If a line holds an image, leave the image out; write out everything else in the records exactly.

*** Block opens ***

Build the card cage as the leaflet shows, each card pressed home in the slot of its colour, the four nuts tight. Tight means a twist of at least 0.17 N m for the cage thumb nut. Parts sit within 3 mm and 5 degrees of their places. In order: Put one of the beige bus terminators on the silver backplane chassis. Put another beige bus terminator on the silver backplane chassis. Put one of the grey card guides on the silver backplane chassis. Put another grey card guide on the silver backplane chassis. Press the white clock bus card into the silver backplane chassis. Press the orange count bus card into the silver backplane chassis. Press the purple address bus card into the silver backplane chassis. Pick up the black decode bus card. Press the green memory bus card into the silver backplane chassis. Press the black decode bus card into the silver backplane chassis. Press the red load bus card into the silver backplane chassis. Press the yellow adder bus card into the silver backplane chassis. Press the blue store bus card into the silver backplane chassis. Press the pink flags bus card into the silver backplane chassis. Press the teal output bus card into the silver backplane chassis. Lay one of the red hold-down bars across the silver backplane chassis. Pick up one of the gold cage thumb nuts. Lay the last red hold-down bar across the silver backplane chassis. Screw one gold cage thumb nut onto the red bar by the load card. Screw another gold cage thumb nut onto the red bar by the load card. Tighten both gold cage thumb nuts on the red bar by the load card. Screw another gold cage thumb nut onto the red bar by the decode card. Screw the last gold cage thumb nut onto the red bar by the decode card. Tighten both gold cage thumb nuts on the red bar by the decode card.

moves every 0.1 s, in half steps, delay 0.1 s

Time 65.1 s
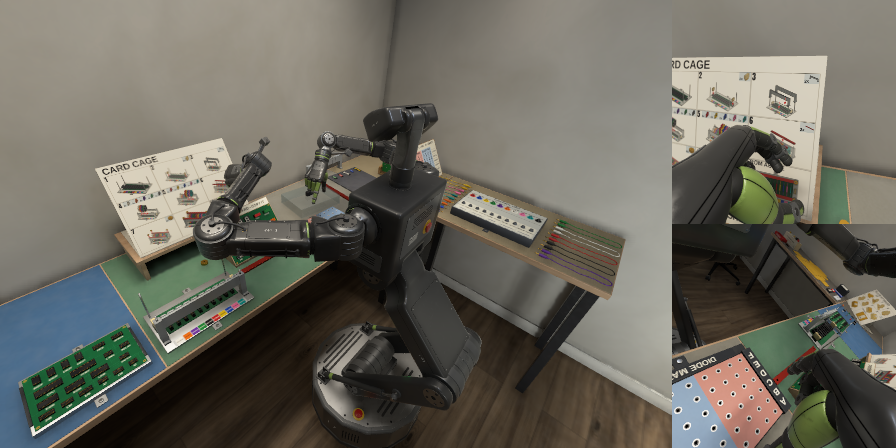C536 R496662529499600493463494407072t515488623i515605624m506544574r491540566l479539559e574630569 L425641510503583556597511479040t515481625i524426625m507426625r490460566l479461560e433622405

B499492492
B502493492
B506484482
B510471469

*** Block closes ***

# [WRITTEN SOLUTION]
Build the card cage as the leaflet shows, each card pressed home in the slot of its colour, the four nuts tight. Tight means a twist of at least 0.17 N m for the cage thumb nut. Parts sit within 3 mm and 5 degrees of their places. In order: Put one of the beige bus terminators on the silver backplane chassis. Put another beige bus terminator on the silver backplane chassis. Put one of the grey card guides on the silver backplane chassis. Put another grey card guide on the silver backplane chassis. Press the white clock bus card into the silver backplane chassis. Press the orange count bus card into the silver backplane chassis. Press the purple address bus card into the silver backplane chassis. Pick up the black decode bus card. Press the green memory bus card into the silver backplane chassis. Press the black decode bus card into the silver backplane chassis. Press the red load bus card into the silver backplane chassis. Press the yellow adder bus card into the silver backplane chassis. Press the blue store bus card into the silver backplane chassis. Press the pink flags bus card into the silver backplane chassis. Press the teal output bus card into the silver backplane chassis. Lay one of the red hold-down bars across the silver backplane chassis. Pick up one of the gold cage thumb nuts. Lay the last red hold-down bar across the silver backplane chassis. Screw one gold cage thumb nut onto the red bar by the load card. Screw another gold cage thumb nut onto the red bar by the load card. Tighten both gold cage thumb nuts on the red bar by the load card. Screw another gold cage thumb nut onto the red bar by the decode card. Screw the last gold cage thumb nut onto the red bar by the decode card. Tighten both gold cage thumb nuts on the red bar by the decode card.

moves every 0.1 s, in half steps, delay 0.1 s

Time 65.1 s
C536 R496662529499600493463494407072t515488623i515605624m506544574r491540566l479539559e574630569 L425641510503583556597511479040t515481625i524426625m507426625r490460566l479461560e433622405

B499492492
B502493492
B506484482
B510471469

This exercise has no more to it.